GM’s current plans, however, don’t include moving production from South Korea to the U.S. The company is holding talks with government and union officials, and it expects to determine the fate of its remaining three Korean plants in a matter of weeks, according to Reuters. GM said the restructuring may ultimately impact parts of its global operations.
“The Gunsan plant announcement is related to our need to restructure our business in South Korea. Depending on the outcome of those restructuring efforts, there could be broad global implications,” a GM spokesperson told FOX Business.
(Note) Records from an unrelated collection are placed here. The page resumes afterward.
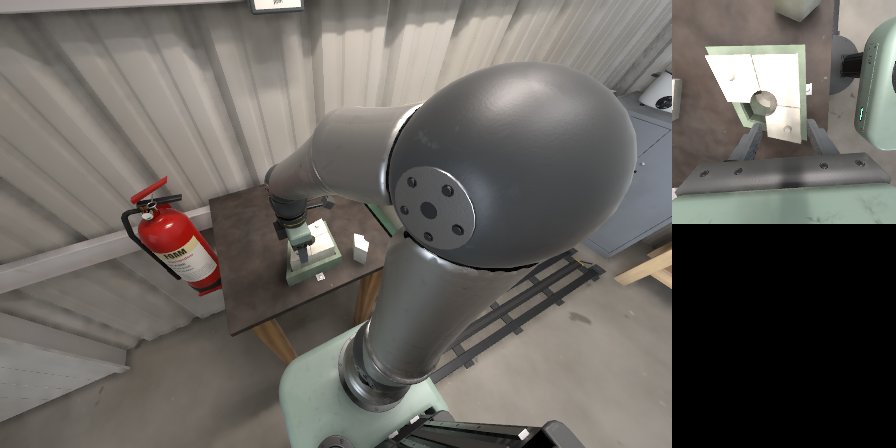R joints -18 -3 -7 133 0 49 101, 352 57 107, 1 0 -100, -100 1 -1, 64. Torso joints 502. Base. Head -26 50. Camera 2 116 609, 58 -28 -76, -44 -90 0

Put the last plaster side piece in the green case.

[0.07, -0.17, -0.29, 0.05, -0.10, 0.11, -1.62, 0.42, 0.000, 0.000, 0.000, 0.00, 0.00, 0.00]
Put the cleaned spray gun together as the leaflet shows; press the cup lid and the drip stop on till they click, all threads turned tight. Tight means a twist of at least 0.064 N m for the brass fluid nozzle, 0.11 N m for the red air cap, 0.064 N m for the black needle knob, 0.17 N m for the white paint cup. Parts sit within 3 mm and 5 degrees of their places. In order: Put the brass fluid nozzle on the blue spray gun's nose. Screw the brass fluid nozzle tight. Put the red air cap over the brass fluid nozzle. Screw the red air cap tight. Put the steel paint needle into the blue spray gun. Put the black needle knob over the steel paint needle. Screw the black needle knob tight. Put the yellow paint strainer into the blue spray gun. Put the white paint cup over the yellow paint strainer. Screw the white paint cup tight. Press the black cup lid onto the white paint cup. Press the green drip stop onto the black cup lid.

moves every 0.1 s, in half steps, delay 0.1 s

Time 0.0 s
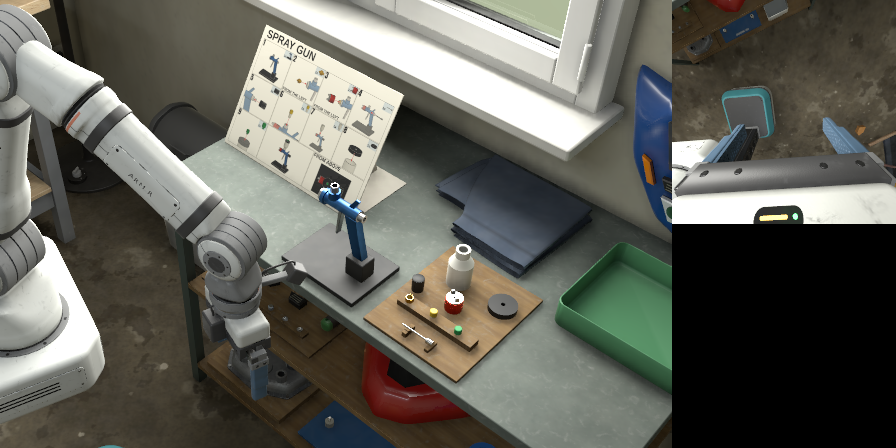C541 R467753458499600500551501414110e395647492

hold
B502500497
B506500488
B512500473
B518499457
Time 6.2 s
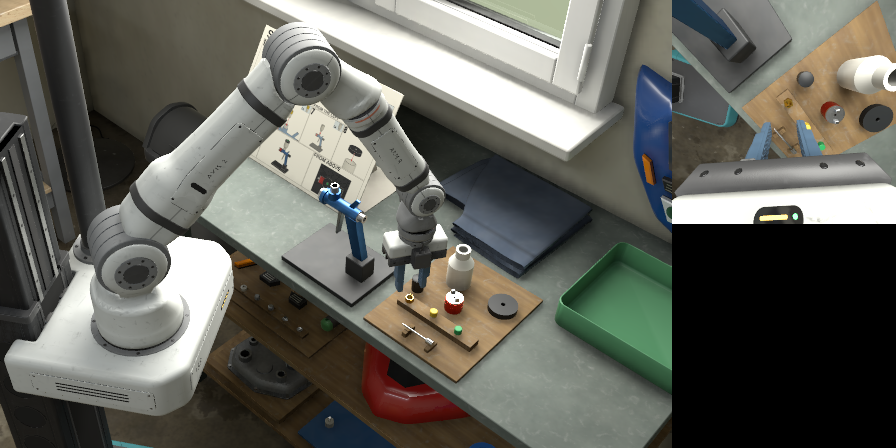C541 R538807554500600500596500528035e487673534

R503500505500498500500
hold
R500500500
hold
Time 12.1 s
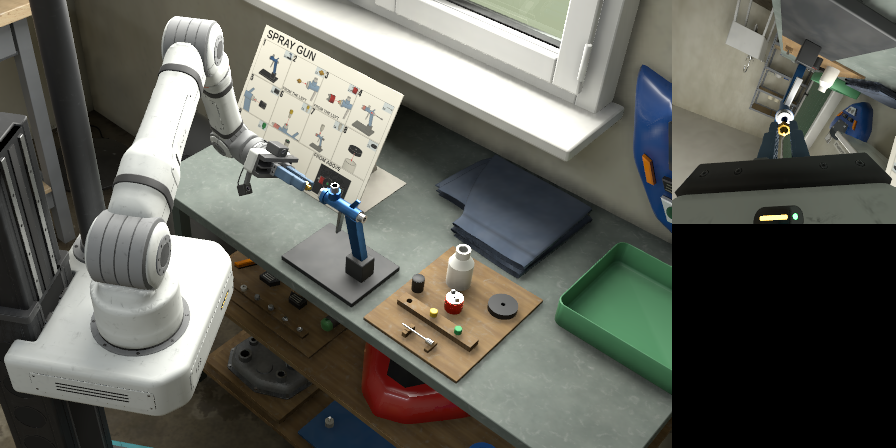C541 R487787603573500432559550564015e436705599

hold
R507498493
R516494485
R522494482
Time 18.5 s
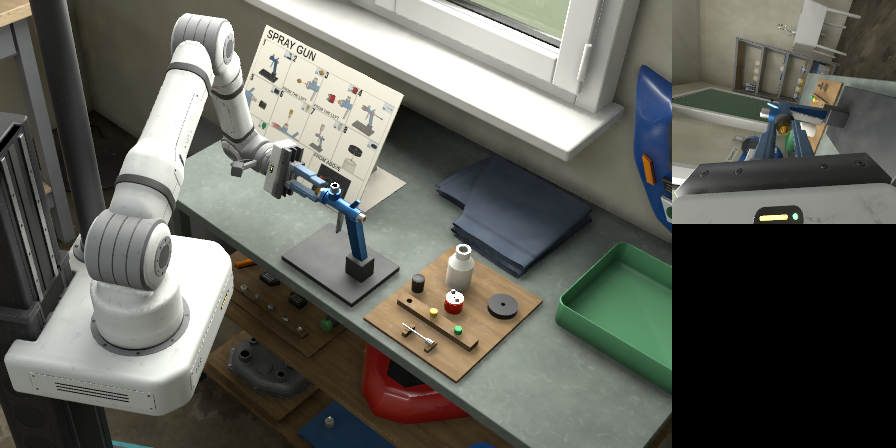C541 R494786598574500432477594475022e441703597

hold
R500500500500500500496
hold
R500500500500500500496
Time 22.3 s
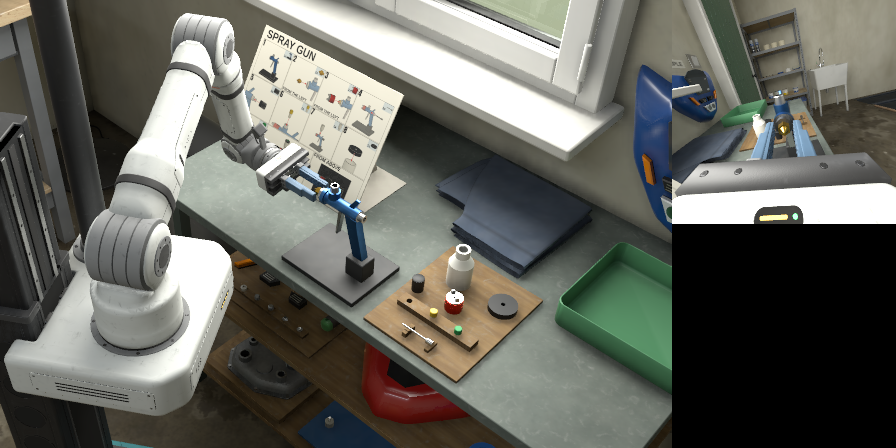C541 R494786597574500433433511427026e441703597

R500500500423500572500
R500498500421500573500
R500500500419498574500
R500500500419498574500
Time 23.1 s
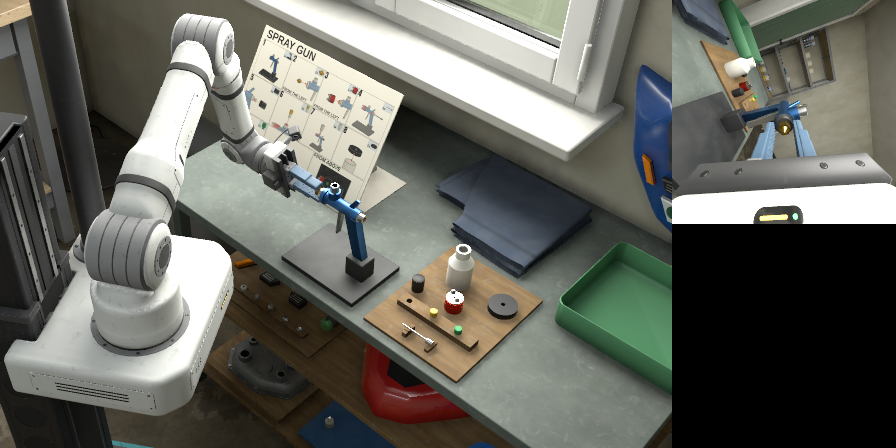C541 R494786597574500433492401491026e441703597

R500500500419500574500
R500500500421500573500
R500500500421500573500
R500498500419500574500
In January 2017, GM said it would invest an additional $1 billion in the U.S. and move production of some parts from Mexico to the U.S. Other automakers have taken steps to build more models in the U.S. Fiat Chrysler Automobiles (NYSE:FCAU) recently announced that Mexican production of heavy-duty Ram pickup trucks will move north of the border in 2020.
South Korea has served as a key manufacturing base for GM, which exports several models to markets around the world. GM Korea sold 132,377 vehicles in its home market last year while exporting roughly 390,000 vehicles to 120 global markets, according to Automotive News. The Buick Encore, for example, is built in South Korea and shipped to U.S. dealers.
Rising labor costs and weak demand for the small cars it builds in the country put a strain on GM’s Korean operations. GM also used Korea as a major export hub for Europe, but the company pulled the Chevrolet brand from European markets and later sold Opel and Vauxhall to France’s PSA Group, the parent company of Peugeot.
The moves in Europe and South Korea come as GM reviews its international businesses. CEO Mary Barra has turned GM’s focus onto the most profitable regions, such as North America and China, leading an effort to cut bait from underperforming markets.
GM shares dropped 1.4% to $41.40 on Tuesday.